Se convirtió en una norma decir de Godard que sus películas desde “Breathless” hasta “Weekend” -su contraparte “temprana y divertida” de Woody Allen- sumaban una de las mejores interpretaciones en la historia del cine, pero luego tenía un sentido marxista/ El corte estructuralista con todo (un cisma que la cruda película biográfica de 2017 Goddard Mon Amour asume de manera divertida es una crisis de carácter narcisista del desvanecimiento del elitismo), momento en el que se volvió aceptable incluso para los fanáticos del cine de alta gama decir que su trabajo se había vuelto impenetrable. Luego regresó, en 1980, con la gozosa aceptación de “sálvese quien pueda”. Pero esto era una anomalía. En adelante, el cine de Godard ha recaído mucho en el ascetismo cerebral, plasmado en su video acción de 1994 “JLG/JLG”. Sin embargo, su última película que vi y sobre la que escribí, “The Image Book” (2018), se asemeja al apocalipsis posmoderno en MTV que transmite, con alarmante horror, el pavor de nuestro tiempo.

Con el tiempo, traté de cambiar el equilibrio en mi relación de amor y odio con Godard ampliando la comprensión.

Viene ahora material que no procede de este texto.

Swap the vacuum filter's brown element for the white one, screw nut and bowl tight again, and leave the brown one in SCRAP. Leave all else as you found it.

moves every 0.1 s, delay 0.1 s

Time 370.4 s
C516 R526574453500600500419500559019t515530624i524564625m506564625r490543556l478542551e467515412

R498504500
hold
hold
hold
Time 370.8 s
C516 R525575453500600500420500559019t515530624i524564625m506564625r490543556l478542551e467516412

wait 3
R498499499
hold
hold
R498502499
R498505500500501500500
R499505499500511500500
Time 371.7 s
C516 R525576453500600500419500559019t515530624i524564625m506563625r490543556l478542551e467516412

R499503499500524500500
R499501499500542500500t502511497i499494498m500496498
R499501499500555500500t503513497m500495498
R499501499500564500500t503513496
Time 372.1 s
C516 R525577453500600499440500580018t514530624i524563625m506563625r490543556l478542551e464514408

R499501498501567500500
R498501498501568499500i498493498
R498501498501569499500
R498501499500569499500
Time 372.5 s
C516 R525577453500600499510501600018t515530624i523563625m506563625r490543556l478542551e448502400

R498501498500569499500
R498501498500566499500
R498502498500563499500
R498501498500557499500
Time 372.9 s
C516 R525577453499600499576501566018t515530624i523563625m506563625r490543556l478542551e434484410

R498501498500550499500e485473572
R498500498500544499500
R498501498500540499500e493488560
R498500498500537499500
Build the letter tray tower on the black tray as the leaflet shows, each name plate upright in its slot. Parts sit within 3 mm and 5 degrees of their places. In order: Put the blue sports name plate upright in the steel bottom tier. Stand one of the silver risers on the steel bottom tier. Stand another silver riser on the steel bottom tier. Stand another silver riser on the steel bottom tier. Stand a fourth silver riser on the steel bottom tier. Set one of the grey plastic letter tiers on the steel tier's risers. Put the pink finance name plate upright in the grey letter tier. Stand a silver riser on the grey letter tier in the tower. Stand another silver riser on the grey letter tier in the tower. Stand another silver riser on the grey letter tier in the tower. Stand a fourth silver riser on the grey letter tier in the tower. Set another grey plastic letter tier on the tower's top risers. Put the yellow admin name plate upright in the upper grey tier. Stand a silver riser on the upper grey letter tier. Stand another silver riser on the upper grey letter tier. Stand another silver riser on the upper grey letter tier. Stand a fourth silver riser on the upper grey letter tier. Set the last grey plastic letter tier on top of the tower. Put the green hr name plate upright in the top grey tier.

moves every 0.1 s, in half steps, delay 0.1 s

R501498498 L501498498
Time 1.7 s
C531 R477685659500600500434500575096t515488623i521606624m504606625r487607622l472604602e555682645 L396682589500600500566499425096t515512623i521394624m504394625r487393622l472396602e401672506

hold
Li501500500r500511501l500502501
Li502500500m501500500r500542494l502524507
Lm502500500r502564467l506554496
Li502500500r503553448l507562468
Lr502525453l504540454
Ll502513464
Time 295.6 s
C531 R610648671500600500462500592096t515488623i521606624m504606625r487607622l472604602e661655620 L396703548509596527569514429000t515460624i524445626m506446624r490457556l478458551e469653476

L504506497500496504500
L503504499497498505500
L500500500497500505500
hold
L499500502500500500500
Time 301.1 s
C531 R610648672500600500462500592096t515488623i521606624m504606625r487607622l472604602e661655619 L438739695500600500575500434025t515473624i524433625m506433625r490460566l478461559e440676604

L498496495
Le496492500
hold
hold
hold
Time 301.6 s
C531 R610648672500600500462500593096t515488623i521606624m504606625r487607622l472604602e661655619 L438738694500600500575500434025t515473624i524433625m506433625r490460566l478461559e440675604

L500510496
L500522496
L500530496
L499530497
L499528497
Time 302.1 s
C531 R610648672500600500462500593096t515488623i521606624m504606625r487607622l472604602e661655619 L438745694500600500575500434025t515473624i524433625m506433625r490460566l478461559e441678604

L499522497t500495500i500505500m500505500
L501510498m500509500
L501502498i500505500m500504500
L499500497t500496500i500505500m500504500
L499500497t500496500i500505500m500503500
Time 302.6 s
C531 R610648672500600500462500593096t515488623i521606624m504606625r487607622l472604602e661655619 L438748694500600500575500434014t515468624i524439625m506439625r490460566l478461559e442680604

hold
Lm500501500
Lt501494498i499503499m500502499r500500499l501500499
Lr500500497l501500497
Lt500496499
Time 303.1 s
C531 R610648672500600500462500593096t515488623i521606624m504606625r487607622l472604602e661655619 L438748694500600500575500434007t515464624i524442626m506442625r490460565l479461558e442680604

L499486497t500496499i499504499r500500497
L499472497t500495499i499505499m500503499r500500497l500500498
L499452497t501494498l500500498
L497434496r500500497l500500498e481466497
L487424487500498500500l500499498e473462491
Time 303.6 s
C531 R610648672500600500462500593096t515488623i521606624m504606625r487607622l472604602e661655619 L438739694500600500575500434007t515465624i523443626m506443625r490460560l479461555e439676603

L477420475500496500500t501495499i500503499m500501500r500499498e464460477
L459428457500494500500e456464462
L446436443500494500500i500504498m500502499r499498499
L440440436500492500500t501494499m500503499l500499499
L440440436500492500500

Regresaba y volvía a ver sus películas, que a veces no funcionaban (“La Chinoise” era más agotadora y confusa) y a veces sí (me enamoré de “Vivre Sa Vie” y esporádicamente poseí “Tout Va Bien”, la película de 1972 que dirigió con Jane Fonda e Yves Montand). Todo esto se planteó porque creo que estaba en la naturaleza de Godard convertirse en un desintegrador de almas muertas, alguien con una mente láser que podía cortar cualquier cosa, incluso cómo los poderes conspiraban para convertir la vida misma en el opio de las masas. Y así llegó a ver los placeres de las películas (historia, romance y a huir) como un opio para las masas. Tal vez tenía razón. Su negativa a escapar lo hizo intimidante hasta el final, y eso es parte del legado de Godard. Sin embargo, antes de que esto se convirtiera en una reprimenda visual, Jean-Luc Godard fue alguien que vio el acto de la industria del cine como una salvación. Esto es lo que se siente al ver sus mejores películas: están tan vivas como el mundo que las rodea. Y que el cine no debe ser menos.